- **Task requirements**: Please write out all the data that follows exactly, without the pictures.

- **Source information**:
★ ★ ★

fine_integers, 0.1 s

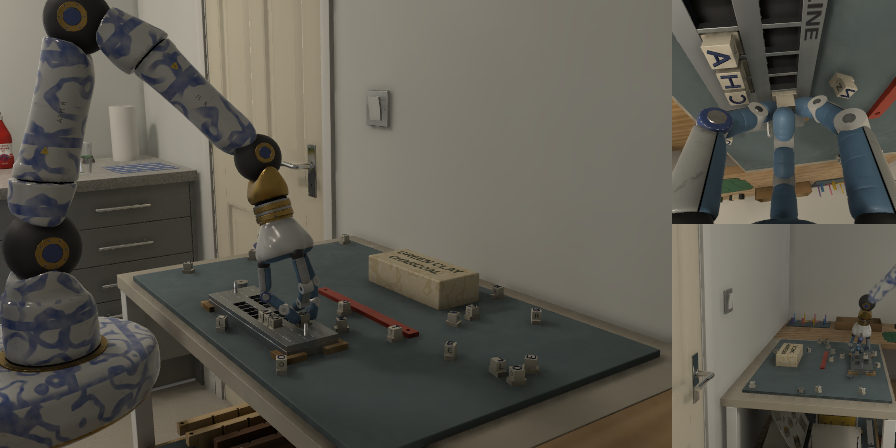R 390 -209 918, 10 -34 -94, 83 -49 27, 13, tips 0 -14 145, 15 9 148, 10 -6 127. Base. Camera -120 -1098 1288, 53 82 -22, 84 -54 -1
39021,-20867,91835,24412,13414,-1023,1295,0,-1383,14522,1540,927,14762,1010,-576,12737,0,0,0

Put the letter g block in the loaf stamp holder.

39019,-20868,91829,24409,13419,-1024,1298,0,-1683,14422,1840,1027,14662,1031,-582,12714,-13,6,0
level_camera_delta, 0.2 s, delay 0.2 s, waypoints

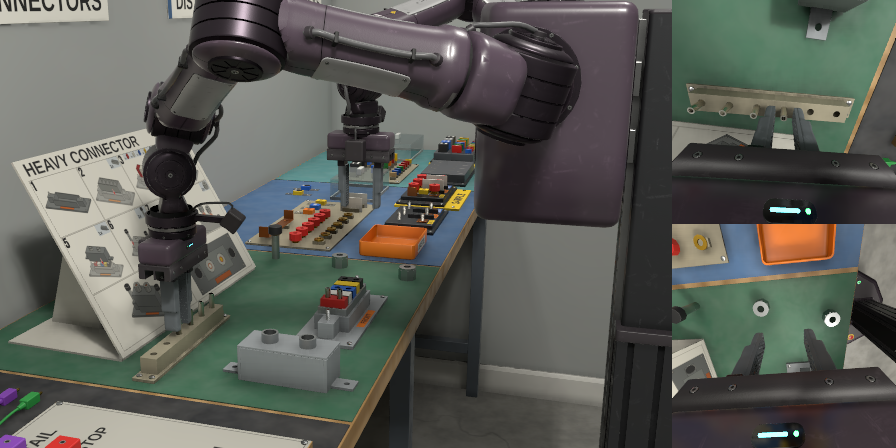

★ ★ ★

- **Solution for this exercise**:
fine_integers, 0.1 s

R 390 -209 918, 10 -34 -94, 83 -49 27, 13, tips 0 -14 145, 15 9 148, 10 -6 127. Base. Camera -120 -1098 1288, 53 82 -22, 84 -54 -1
39021,-20867,91835,24412,13414,-1023,1295,0,-1383,14522,1540,927,14762,1010,-576,12737,0,0,0

Put the letter g block in the loaf stamp holder.

39019,-20868,91829,24409,13419,-1024,1298,0,-1683,14422,1840,1027,14662,1031,-582,12714,-13,6,0
level_camera_delta, 0.2 s, delay 0.2 s, waypoints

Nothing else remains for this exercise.